The kitchen-table version of this move is a mother sitting in an IEP meeting, watching a district deny her child the services they need, knowing the federal mandate that is supposed to protect that child is now being enforced by a staffer in a different building answering to a different secretary. When the federal government fails to monitor the schools, the parents pay the difference, and the math is staggering. Out-of-pocket occupational therapy runs two hundred an hour. Speech therapy the same. A private evaluation runs three thousand dollars. A specialized private school runs fifty thousand a year.

Brigid Schulte named the cognitive load we live with as “contaminated time.” Schulte named it for working mothers; the special-ed parent lives a more concentrated version. It is the state in which a mother is technically at her desk but mentally fielding the district’s refusal to assess her child, researching legal precedent at midnight, drafting a due-process complaint before breakfast. When the enforcement apparatus is scattered across agencies, the contaminated time expands into a full-time job. You become your child’s lobbyist, your child’s legal counsel, your child’s case manager. The lateral safety net shrinks to the mothers in the same special-ed Facebook group, trading PDFs of legal precedents and sharing the names of lawyers who actually return calls.

IDEA enforcement is not an abstraction. When a family files a complaint because their child’s individualized education program has not been followed — because the speech therapy was cut, because the paraprofessional was reassigned, because the aide who knows the child’s name was not replaced — the complaint goes to OSERS staff. Those are the people being moved to a different agency. The legal obligation to enforce IDEA stays at the Education Department. The people who do the enforcing will be elsewhere.

Pope Francis named the principle IDEA was built on in Fratelli Tutti: “the same rule clearly does not apply to a disabled person, to someone born in dire poverty, to those lacking a good education and with little access to adequate health care. If a society is governed primarily by the criteria of market freedom and efficiency, there is no place for such persons.” IDEA was the federal government’s legislative acknowledgment of that truth — a promise that the market’s verdict on a disabled child would not be the final one. For fifty years the government has paid a fraction of what it authorized. Now the administration is moving the enforcement staff to a different agency and calling it streamlining.

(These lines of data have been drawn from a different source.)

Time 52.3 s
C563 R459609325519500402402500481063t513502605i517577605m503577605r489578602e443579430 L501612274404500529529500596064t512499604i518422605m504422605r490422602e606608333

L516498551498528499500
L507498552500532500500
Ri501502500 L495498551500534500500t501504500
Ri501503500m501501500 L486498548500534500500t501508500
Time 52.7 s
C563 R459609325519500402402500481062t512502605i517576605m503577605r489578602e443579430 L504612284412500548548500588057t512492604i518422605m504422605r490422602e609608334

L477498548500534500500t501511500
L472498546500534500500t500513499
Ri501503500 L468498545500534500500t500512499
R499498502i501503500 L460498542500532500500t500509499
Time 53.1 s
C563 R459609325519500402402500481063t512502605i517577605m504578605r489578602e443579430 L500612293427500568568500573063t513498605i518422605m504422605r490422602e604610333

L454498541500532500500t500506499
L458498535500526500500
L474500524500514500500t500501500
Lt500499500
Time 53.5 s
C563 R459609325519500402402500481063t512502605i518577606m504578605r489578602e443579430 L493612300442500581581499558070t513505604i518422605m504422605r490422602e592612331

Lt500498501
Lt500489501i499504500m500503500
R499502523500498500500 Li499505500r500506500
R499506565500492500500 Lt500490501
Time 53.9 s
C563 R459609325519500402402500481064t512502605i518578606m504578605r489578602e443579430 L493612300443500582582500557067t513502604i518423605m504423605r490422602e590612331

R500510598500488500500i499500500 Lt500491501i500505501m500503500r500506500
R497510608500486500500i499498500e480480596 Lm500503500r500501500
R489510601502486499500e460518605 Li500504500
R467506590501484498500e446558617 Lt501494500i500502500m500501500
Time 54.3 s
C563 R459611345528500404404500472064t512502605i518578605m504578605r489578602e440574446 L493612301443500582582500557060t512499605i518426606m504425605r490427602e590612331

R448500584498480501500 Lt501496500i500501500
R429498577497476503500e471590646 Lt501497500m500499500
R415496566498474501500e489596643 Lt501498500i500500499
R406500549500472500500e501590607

Dorothy Day understood that the works of mercy without the works of justice are inadequate; you cannot tell a family to have faith while the state dismantles the legal mechanism designed to protect them.

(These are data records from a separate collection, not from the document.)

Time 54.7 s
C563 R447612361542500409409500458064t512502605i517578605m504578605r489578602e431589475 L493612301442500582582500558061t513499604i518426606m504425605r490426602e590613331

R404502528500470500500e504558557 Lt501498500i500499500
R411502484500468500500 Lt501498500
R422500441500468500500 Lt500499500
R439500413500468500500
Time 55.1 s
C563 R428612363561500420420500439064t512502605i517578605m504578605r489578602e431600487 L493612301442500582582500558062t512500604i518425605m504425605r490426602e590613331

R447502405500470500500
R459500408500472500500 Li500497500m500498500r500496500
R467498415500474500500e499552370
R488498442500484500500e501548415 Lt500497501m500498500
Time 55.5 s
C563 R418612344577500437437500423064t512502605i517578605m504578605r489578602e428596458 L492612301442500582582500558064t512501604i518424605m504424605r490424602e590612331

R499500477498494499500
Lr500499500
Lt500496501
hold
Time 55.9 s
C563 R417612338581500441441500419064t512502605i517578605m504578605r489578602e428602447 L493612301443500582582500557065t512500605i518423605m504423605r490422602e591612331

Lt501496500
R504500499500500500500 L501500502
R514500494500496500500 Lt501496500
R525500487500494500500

The affirmative fix is not complicated, and it requires Congress to do its job. A federal agency can only be completely dissolved by an act of Congress; members of both chambers must use that authority to block this sham. Fully fund the Individuals with Disabilities Education Act to the forty percent originally promised. Keep the enforcement staff at the Department of Education, where the legal authority resides. Stop using administrative jargon to disguise the abandonment of the most vulnerable students in the country.

The IDEA math is the same math every family that opens a school-budget document eventually runs: a promise made, a promise broken, a gap filled with money that was never supposed to carry the whole weight. Taylor Swift wrote a song that is the only honest description of what this administration is telling families of disabled children — you’re on your own, kid. And just as the friendship bracelets became the tour’s defining artifact, families navigating IDEA have been building that lateral network for decades — the other parents, the community that holds together when the institutions walk away. They built it because the federal government was never going to show up with the money it promised. Now it is not even showing up with the people.